Although the natural urge for this type of understanding is very strong, the Apostle Paul warns us to resist it. He teaches that it is futility to trust the human mind. In verse 18 he gives the reason to not trust natural understanding. We are told that alienation from the life of God has darkened human understanding.
However, darkened understanding does not necessarily generate a “woe is me - all is lost” situation. There is a godly alternative! Instead, according to this passage of scripture, we should learn Christ and be renewed in the spirits of our minds. Then through this newness of mind, all of the understanding we need can flow from the divine, ever-present provision and power of His Lordship. It becomes His understanding that gets imparted to our lives for every good thing. That’s a thought – about God’s Word.
RESPONSE
1. What does darkened human understanding have on a person?
2. What is the right response when a person begins to feel the pressure to understand in the natural?
Week Twenty – Monday
SQUARE ONE
READING: ACTS 26:19-23
Verse 20: “but declared first to those in Damascus and in Jerusalem, and throughout all the region of Judea, and then to the Gentiles, that they should repent, turn to God, and do works befitting repentance.”

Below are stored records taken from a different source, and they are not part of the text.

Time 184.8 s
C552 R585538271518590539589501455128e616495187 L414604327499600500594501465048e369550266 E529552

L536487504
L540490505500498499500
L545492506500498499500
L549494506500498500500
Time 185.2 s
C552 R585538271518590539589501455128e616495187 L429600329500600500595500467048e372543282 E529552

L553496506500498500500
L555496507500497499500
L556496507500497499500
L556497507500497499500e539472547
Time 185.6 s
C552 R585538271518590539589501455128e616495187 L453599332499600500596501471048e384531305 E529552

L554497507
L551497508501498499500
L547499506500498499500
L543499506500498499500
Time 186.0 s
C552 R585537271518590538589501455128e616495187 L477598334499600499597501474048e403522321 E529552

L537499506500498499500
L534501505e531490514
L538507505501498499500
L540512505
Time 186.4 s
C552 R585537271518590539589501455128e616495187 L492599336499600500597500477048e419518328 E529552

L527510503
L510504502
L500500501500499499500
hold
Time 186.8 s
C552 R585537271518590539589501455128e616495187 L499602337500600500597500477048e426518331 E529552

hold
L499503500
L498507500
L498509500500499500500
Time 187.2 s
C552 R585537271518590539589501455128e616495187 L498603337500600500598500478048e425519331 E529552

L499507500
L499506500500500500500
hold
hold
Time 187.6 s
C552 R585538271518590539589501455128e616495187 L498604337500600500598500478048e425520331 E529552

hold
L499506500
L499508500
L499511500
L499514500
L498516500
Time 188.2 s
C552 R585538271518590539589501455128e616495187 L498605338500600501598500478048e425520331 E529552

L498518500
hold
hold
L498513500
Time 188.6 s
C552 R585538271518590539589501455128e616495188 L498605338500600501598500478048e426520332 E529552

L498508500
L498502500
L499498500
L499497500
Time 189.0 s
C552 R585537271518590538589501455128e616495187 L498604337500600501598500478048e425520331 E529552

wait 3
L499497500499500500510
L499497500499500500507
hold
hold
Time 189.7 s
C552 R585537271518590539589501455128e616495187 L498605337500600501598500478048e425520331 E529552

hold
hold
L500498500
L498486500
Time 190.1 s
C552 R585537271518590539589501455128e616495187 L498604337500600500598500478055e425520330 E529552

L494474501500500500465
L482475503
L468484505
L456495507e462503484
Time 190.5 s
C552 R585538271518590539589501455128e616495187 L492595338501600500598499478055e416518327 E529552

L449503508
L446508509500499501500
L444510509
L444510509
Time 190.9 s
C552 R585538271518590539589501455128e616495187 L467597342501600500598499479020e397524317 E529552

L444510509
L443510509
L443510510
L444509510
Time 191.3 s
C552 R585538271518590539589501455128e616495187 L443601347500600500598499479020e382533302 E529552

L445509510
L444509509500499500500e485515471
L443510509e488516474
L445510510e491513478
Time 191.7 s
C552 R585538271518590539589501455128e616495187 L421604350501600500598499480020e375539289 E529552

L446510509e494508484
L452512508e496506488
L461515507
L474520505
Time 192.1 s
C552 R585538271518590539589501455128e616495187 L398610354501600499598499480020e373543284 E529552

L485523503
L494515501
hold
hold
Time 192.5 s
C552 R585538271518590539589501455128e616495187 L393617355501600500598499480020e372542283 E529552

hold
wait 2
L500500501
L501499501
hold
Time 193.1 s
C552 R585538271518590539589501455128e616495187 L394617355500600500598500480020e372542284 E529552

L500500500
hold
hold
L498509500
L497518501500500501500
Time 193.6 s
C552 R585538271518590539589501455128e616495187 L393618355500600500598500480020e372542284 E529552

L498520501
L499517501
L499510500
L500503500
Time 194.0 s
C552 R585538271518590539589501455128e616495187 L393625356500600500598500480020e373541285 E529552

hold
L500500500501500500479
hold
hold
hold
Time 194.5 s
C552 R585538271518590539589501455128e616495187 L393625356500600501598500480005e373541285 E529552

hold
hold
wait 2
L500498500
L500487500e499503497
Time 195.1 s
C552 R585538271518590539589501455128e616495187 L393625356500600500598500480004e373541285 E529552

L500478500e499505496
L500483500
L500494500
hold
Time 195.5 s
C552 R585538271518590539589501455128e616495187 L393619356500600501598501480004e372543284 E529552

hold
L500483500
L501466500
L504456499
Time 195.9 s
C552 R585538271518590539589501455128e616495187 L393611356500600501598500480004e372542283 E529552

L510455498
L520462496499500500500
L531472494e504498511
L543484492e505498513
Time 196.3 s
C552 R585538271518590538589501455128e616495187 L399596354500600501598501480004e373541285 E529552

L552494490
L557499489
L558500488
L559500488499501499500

In this verse Paul disclosed what he preached. His message was simple as it presented a mandatory order in three steps. The first step was repent, the next to turn to God, then finally to do works.
Sometimes people try to tamper with the order. They attempt to use works in order to turn to God. Here is an illustration. It begins with a derelict person. He is lying in a gutter in his own filth. His thoughts are only of how to get more drugs or alcohol. In that very state of being he is offered the love of God. He wants desperately to accept this offer, but considers himself totally unworthy. He therefore begins to work to make himself worthy. That is too much for him to accomplish and he ends up back where he started.
If only this man had begun by accepting what had been offered. In that manner God's love would have been his means to receive the worthiness he desired. Anyone like the derelict who seeks "works befitting repentance" must follow the established order. Before anything else, that person must repent and turn to God. That’s a thought – about God’s Word.
RESPONSE
1. How common is the problem of pursuing the wrong order?
2. Is there anyone you can help to get into the right order?